Q2 - What regions do the most car accidents occur?
Q3 - What effect do external factors have on the amount of car crashes and car crashes with injuries?
The time of the days effect on car accidents.
The weather’s effect on car accidents.
WHAT'S THE DISTRIBUTION OF THE CAUSES OF ACCIDENTS?
The most deadly types of crashes leading in proportions are Turning at 19% and Angle at 13%. I’ll recommend focusing on these as they account for the most fatalities.
The most types of car accidents are Rear Ends accidents accounting for 30% of car crashes. Followed by Sideswipe Same Direction accidents accounting for 16% of car crashes.
The most deadly types of crashes leading in proportions are: Turning at 19% and Angle at 13%. I’ll recommend focusing on these by making better and seperate traffic signals for turning as they account for the most fatalities.
Random Forest, X Boosting & LinearSVC classifiers where implimented after re-sampling with SMOTE since the dataset was heavily imbalanced and they all gave roughly the same results give or take 5%. So I opted to go with X Boosting classifier using PCA as its feature selection parameter.
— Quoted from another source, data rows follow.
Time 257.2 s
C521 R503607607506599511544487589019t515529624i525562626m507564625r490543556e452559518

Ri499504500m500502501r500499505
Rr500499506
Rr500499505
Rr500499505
The features included where:
Driver’s Action, Driver’s Vision, Roadway Surface Condition, Device Condition, First Crash Type, Posted Speed Limit, Age, Physical Condition.
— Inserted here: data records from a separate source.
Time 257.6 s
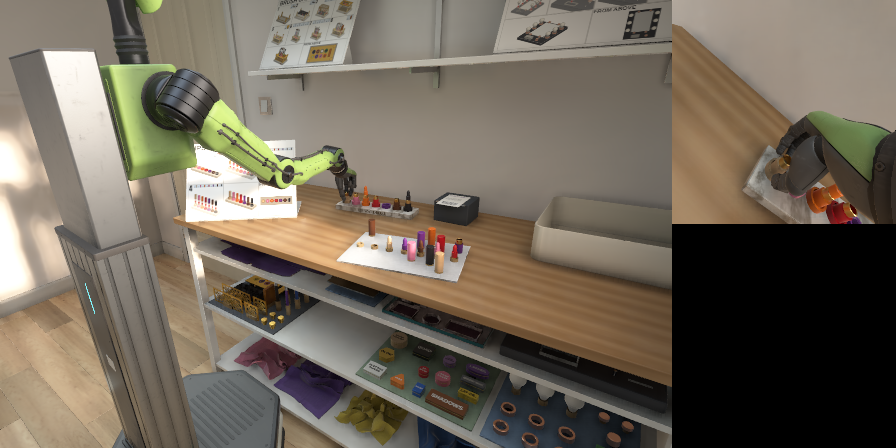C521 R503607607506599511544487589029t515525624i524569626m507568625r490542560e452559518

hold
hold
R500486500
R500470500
The model gave a log loss of 12.5 which and accuracy of 64%. This means the amount the model penelizes for incorrect predictions 12.5 but it only predicted 64% of the primary causes of accidents accurately.
Its total recall is 64% which is the total amount of times the model classified the cause of an accident was a category correctly out of the total amount of times that category was indeed the cause.
Its total precision is 64% and this is the total amount of times the model classified the cause of an accident was a category correctly out of the total amount of the predictions made for that category.